Run Japanese LLMs on an on-premise environment

Motivation

Looking back on the year 2023, it was a year in which many Japanese LLMs (Large Language Models) were released. I have tried to run some of them in my home environment, so I will summarize them here.

Sources

The following is the page where I referred to the code when trying out my Japanese LLM. The last number indicates the number of parameters, 7b has 7 billion parameters and 13b has 13 billion parameters.

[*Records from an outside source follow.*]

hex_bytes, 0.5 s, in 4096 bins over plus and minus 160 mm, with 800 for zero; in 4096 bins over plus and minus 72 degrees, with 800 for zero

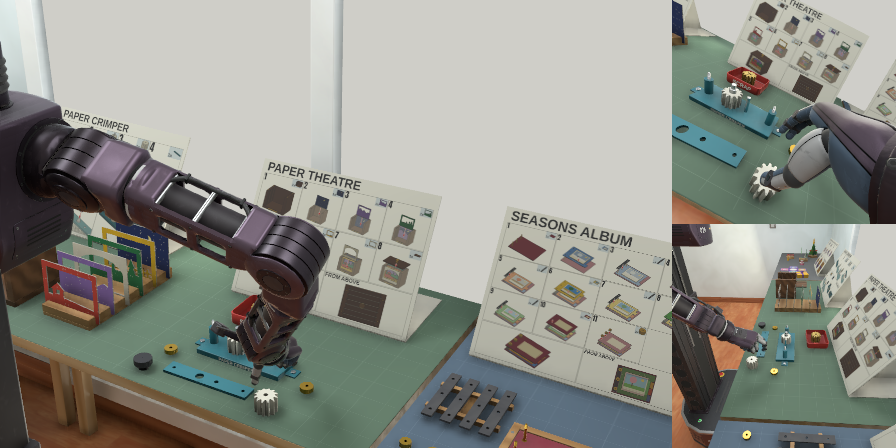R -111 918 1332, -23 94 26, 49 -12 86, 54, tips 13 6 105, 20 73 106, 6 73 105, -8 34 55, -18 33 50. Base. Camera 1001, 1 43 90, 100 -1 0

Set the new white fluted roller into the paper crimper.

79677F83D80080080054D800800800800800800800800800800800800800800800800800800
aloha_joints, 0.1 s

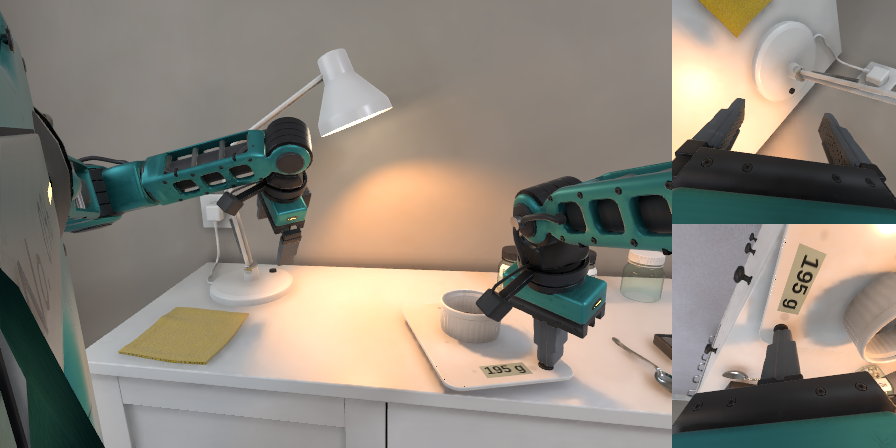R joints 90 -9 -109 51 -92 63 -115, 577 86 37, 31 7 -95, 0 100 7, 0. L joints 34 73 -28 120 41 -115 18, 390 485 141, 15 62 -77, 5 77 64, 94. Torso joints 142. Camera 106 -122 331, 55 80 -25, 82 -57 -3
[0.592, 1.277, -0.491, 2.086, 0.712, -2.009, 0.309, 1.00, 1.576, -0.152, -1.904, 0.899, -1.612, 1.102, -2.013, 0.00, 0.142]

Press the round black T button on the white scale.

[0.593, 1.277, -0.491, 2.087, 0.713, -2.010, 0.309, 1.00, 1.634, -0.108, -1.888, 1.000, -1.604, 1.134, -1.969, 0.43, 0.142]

1.Calm2 7b Japanese LLM of the server agent 2.ELYZA-japanese-Llama-2-7b Japanese LLM developed by ELYZA based on Llama-2-7b-chat-hf. 3.ELYZA-japanese-Llama-2-13b Japanese LLM developed by ELYZA based on Llama2. 4.Japanese StableLM Instruct Alpha 7B v2 Stability AI’s Japanese LLM 5.Japanese Stable LM Beta 7B Stability AI’s Japanese LLM 6.Youri-7B Japanese LLM developed by Rinna based on Llama2

Operating Environment

Server Environment

Server Name Jupiter Ganymede
CPU Xeon E5-1620 3.60GHz Xeopn E5-2620 2.00GHz
memory 64GB 64GB
GPU NVIDIA TITAN V RTX A4000
OS Ubuntu 22.04.3 LTS Ubuntu 22.04.3 LTS

JupyterLab

それぞれの日本語LLMは、次のDockerfileで作製したJupyterLab上で動作させた。

# Docker image with JupyterLab available.
# Installed the necessary packages for the NoteBooks I have created so far.

FROM nvidia/cuda:11.8.0-cudnn8-devel-ubuntu22.04

# Set bash as the default shell
ENV SHELL=/bin/bash

# Build with some basic utilities
RUN apt-get update && apt-get install -y \
    python3-pip apt-utils vim \
    git git-lfs \
    curl unzip wget

# alias python='python3'
RUN ln -s /usr/bin/python3 /usr/bin/python

RUN pip install --upgrade pip setuptools \
        && pip install torch==2.0.1 torchvision==0.15.2 torchaudio==2.0.2 \
        --index-url https://download.pytorch.org/whl/cu118 \
        && pip install jupyterlab matplotlib pandas scikit-learn ipywidgets \
        && pip install transformers accelerate sentencepiece einops \
        && pip install langchain bitsandbytes auto-gptq protobuf

# Create a working directory
WORKDIR /workdir

# Port number in container side
EXPOSE 8888

ENTRYPOINT ["jupyter-lab", "--ip=0.0.0.0", "--port=8888", "--no-browser", "--allow-root", "--NotebookApp.token=''"]

CMD ["--notebook-dir=/workdir"]

Code

In a JupyterLab cell started as a docker container, I copied and pasted the code from the page shown in the information source and executed it.

Execution Result

Jupiter Ganymede
Calm2 7b
ELYZA-japanese-Llama-2-7b ×
ELYZA-japanese-Llama-2-13b
Japanese StableLM Instruct Alpha 7B v2 ×
Japanese Stable LM Beta 7B
Youri-7B

The legend “○/△/×/−” has the following meanings

○: Returns the answer to a question. (In some cases, the output is partially cut off.)

△: Displays the following message and offloads it to the CPU side for execution.   “WARNING:root:Some parameters are on the meta device device because they were offloaded to the cpu.”

×: CUDA out of memory

−:Not running

The future

It is a bit surprising that 13 billion parameters worked on a 16GB RTX A4000, even offloading. LLMs are a bit of a burden on the 12GB TITAN X. There is a direction to investigate quantization, but I would like to use them in DeepSpeed to investigate model parallelization.

I am going to address DeepSpeed as an issue for 2024.